7.8 Branching recursion#
When we taught you recursion,
we started with sum_nested
:
def sum_nested(obj: int | list) -> int:
"""Return the sum of the numbers in a nested list <obj>.
"""
if isinstance(obj, int):
# obj is an integer
return obj
else:
# obj is a list of nested lists: [lst_1, ..., lst_n]
s = 0
for sublist in obj:
# each sublist is a nested list
s += sum_nested(sublist)
return s
sum_nested
is different from sum_ordinary
in a very important way:
A call to this function either doesn’t recurse or
recurses not once, but n times, where n is len(obj)
.
And each of these calls
either doesn’t recurse or recurses potentially several times.
And so on and so on.
We call this branching recursion because
we end up with a branching set of function calls.
We can represent this with a branching diagram.
For example, suppose we have a main block that calls
sum_nested([6, [1, [2, 4], [3]], [], [8]])
.
This ultimately leads to all the function calls shown in the diagram below, where
an arrow from A to B means that function call A leads to function call B.
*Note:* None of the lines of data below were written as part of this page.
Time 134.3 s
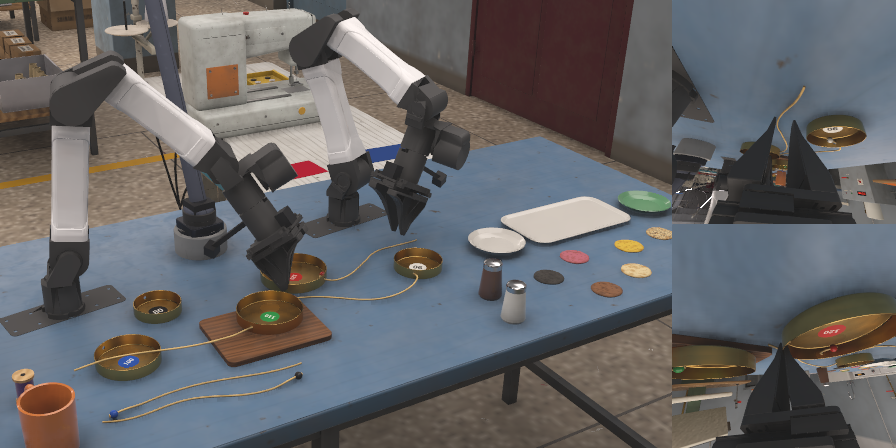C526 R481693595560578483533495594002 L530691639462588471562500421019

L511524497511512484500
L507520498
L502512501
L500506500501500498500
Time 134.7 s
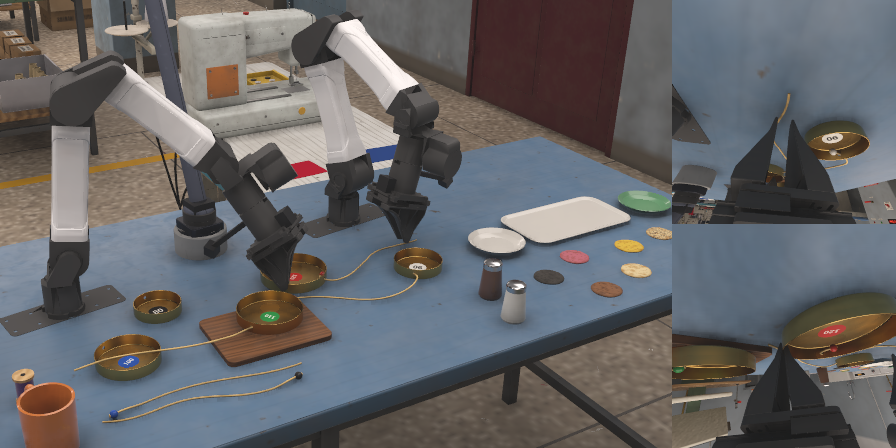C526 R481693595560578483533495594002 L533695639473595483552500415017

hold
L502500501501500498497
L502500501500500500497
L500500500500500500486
Because of the branching calls,
the set of actions that occurs on the call stack in this case
is much more complicated than what we saw with sum_ordinary
.
Try to answer these questions:
How many frames are on the stack when we are processing the call to
sum_nested(6)
(including the stack frame for that call)?How many frames are on the stack when we are processing the call to
sum_nested([8])
(including the stack frame for that call)?How many frames are on the stack when we are processing the call to
sum_nested([2, 4])
(including the stack frame for that call)?How many frames are on the call stack when it reaches its tallest?
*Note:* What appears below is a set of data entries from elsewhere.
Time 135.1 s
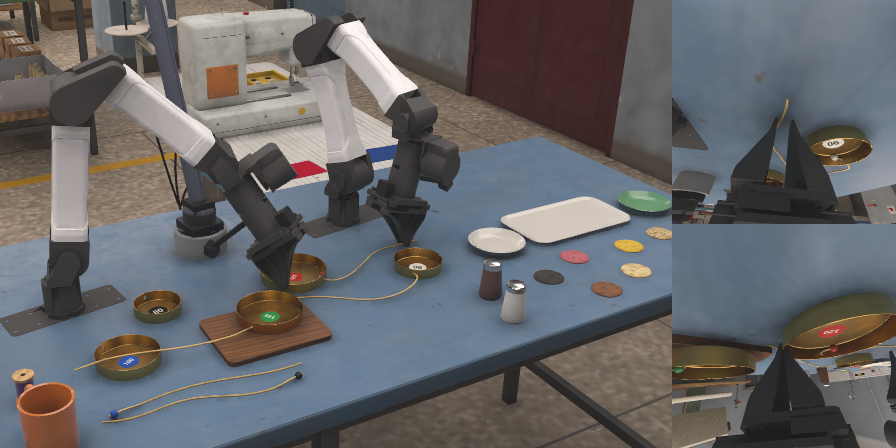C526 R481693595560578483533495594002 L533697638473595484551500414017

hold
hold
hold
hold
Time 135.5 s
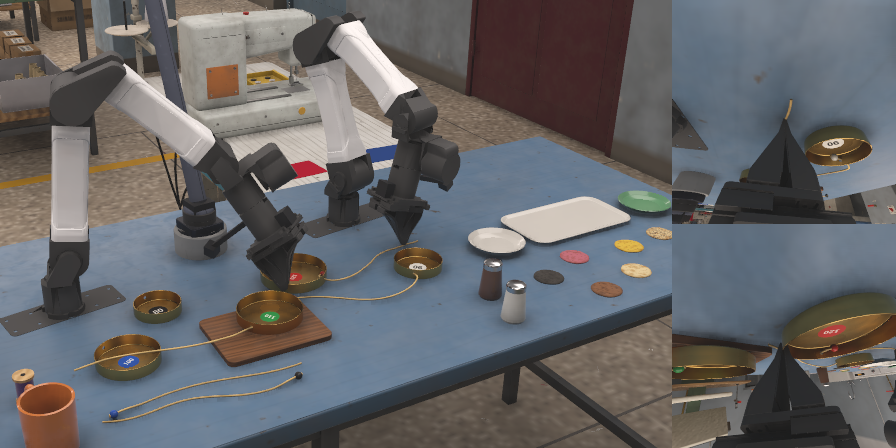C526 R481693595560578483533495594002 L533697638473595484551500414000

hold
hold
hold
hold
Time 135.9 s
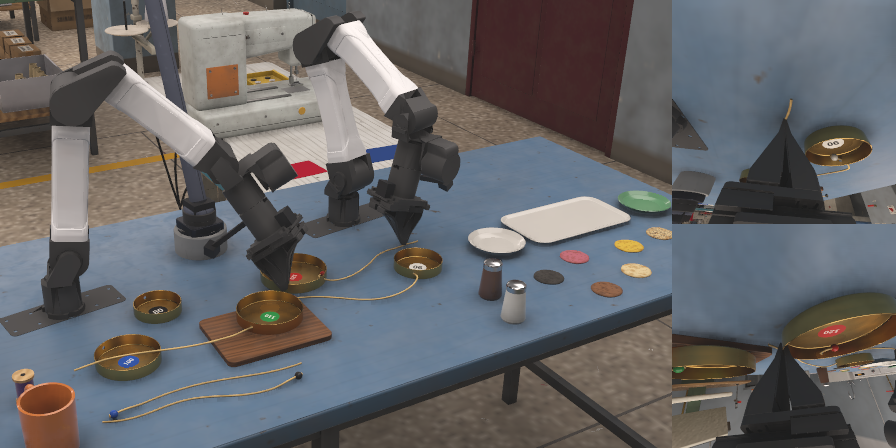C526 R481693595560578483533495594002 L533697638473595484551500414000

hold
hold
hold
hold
Can you picture exactly all the pushing and popping that must go on
to execute this simple call to sum_nested([6, [1, [2, 4], [3]], [], [8]])
?
Python is infinitely “patient” and happily works away on this.
But for people, it’s hard to hold in our head,
and it can be much more complex when the function call isn’t so trivial.
We could trace carefully on paper, working away on the pushing and popping just as Python does,
but that is a lot of work.
Luckily, we know that we don’t have to because partial tracing, although much simpler, works.
This is why partial tracing is so great!